Operation is a core concept at Maestro, and it represents executions done in multiple layers of Maestro, a state update, or a configuration change. Operations can be created by user actions while managing schedulers (e.g. consuming management API), or internally by Maestro to fulfill internal states requirements

Operations are heavily inspired by the Command Design Pattern

Definition and executors

Maestro will have multiple operations, and those will be set using pairs of definitions and executors. An operation definition consists of the operation parameters. An operation executor is where the actual operation execution and rollback logic is implemented, and it will receive as input its correlated definition. So, for example, the CreateSchedulerExecutor will always receive a CreateSchedulerDefinition.
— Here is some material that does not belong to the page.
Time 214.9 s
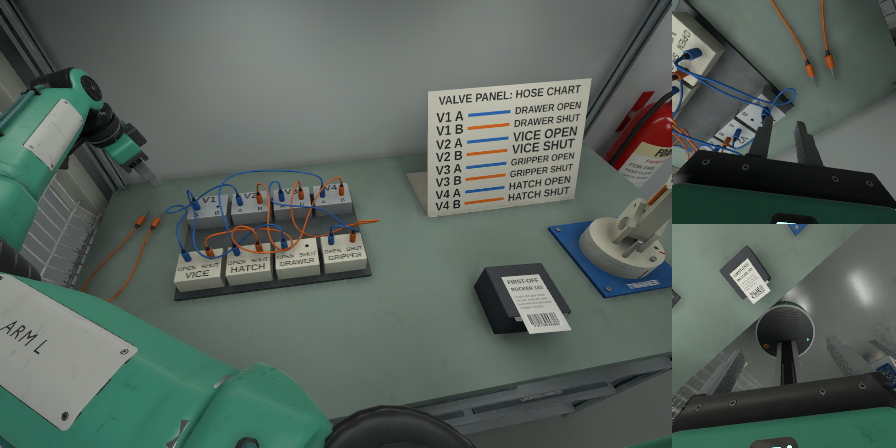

flowchart TD subgraph operations [Operations] subgraph operation_implementation [Operation Impl.] definition(Definition) executor(Executor) end subgraph operation_implementation2 [Operation Impl.] definition2(Definition) executor2(Executor) end subgraph operation_implementation3 [Operation Impl.] definition3(Definition) executor3(Executor) end ... end

Operation Structure

  • id: Unique operation identification. Auto-Generated;
  • status: Operations status. For reference, see here.
  • definitionName: Name of the operation. For reference, see here.
  • schedulerName: Name of the scheduler which this operation affects.
  • createdAt: Timestamp representing when the operation was enqueued.
  • input: Contains the input value for this operation. Each operation has its own input format. For details, see below.
  • executionHistory: Contains logs with detailed info about the operation execution. See below.
id: String
status: String
definitionName: String
schedulerName: String
createdAt: Timestamp
input: Any
executionHistory: ExecutionHistory

Input

  • Create Scheduler
scheduler: Scheduler
  • Create New Scheduler Version
scheduler: Scheduler
  • Switch Scheduler Version
newActiveVersion: Scheduler
  • Add Rooms
amount: Integer
  • Remove Rooms
amount: Integer

Execution History

createdAt: timestamp
event: String
  • createdAt: When did the event happened.
  • event: What happened. E.g. "Operation failed because...".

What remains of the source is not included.